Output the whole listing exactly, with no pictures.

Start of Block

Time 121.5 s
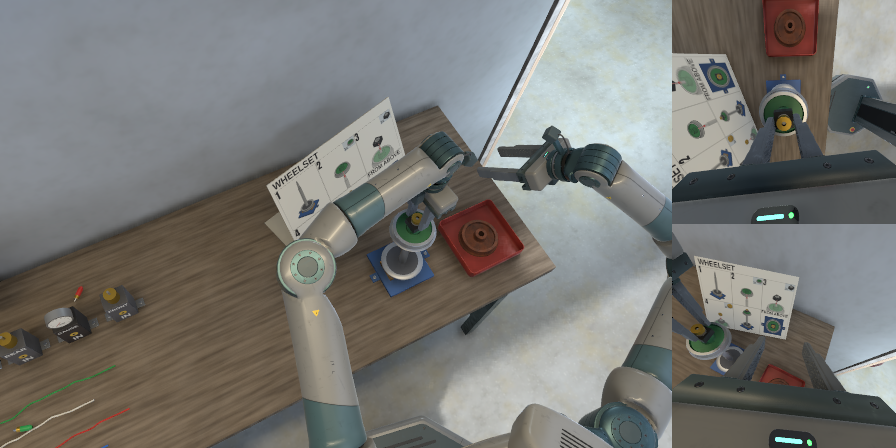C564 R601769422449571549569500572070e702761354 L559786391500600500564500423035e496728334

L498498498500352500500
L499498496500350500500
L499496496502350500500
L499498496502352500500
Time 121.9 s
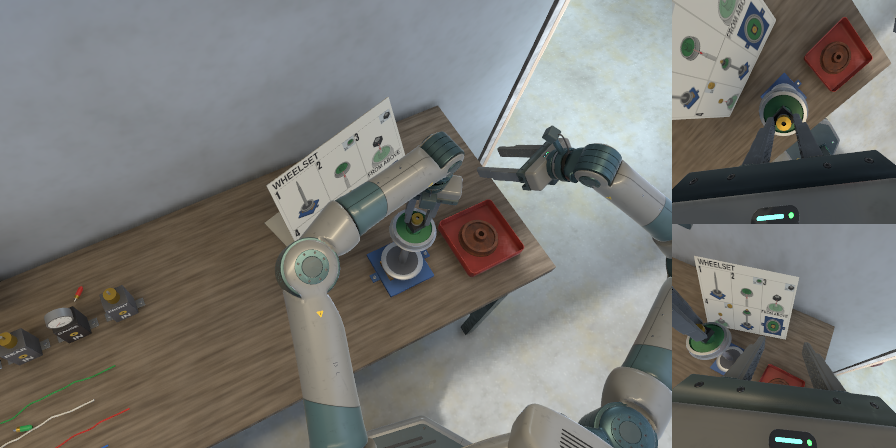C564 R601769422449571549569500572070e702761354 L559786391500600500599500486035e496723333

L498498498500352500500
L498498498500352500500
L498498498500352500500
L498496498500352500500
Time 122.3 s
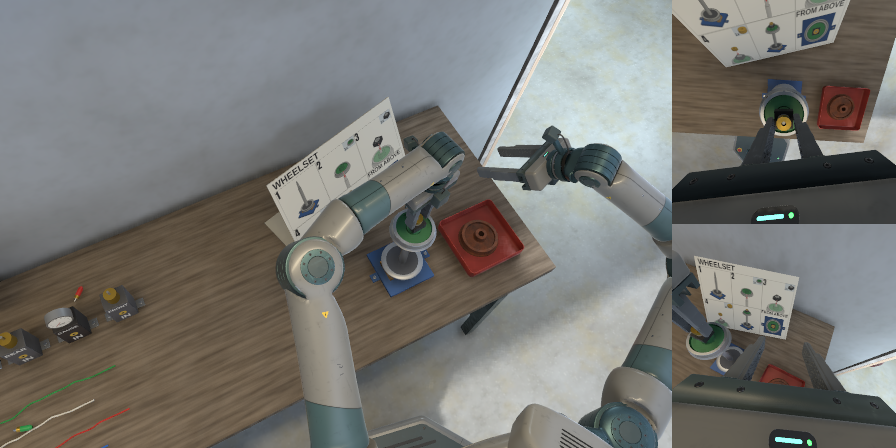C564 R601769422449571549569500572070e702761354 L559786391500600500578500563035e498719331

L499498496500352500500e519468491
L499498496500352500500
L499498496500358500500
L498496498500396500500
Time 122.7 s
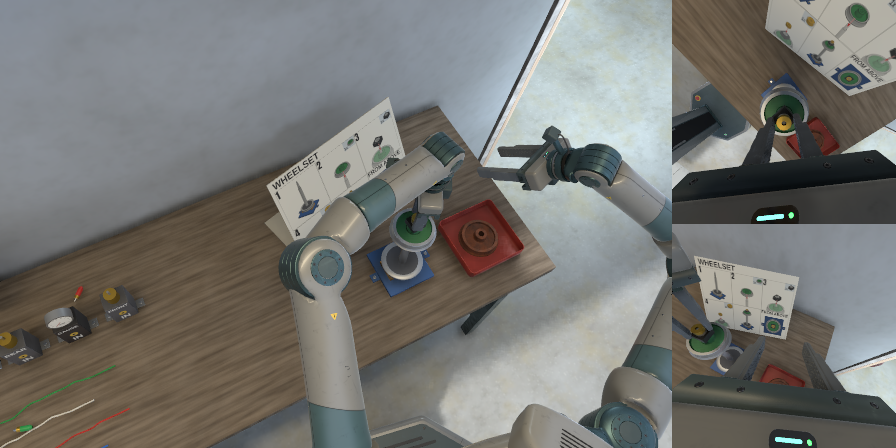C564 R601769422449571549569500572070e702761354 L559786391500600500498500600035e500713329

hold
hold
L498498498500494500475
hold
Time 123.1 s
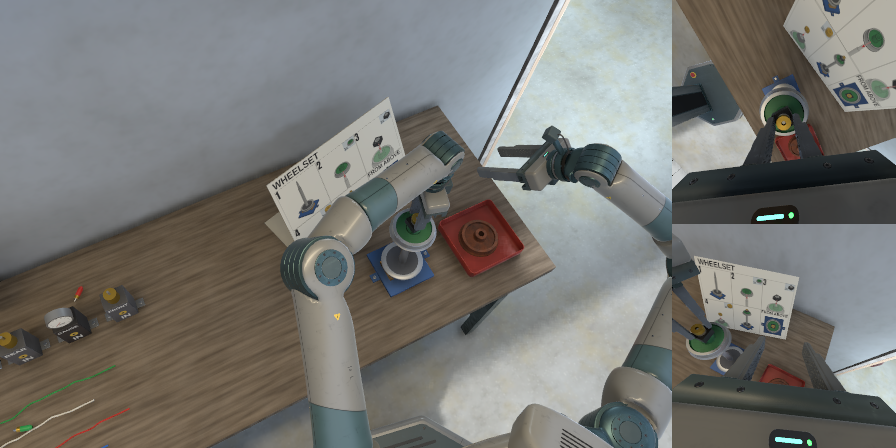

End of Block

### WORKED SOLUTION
Time 121.5 s
C564 R601769422449571549569500572070e702761354 L559786391500600500564500423035e496728334

L498498498500352500500
L499498496500350500500
L499496496502350500500
L499498496502352500500
Time 121.9 s
C564 R601769422449571549569500572070e702761354 L559786391500600500599500486035e496723333

L498498498500352500500
L498498498500352500500
L498498498500352500500
L498496498500352500500
Time 122.3 s
C564 R601769422449571549569500572070e702761354 L559786391500600500578500563035e498719331

L499498496500352500500e519468491
L499498496500352500500
L499498496500358500500
L498496498500396500500
Time 122.7 s
C564 R601769422449571549569500572070e702761354 L559786391500600500498500600035e500713329

hold
hold
L498498498500494500475
hold
Time 123.1 s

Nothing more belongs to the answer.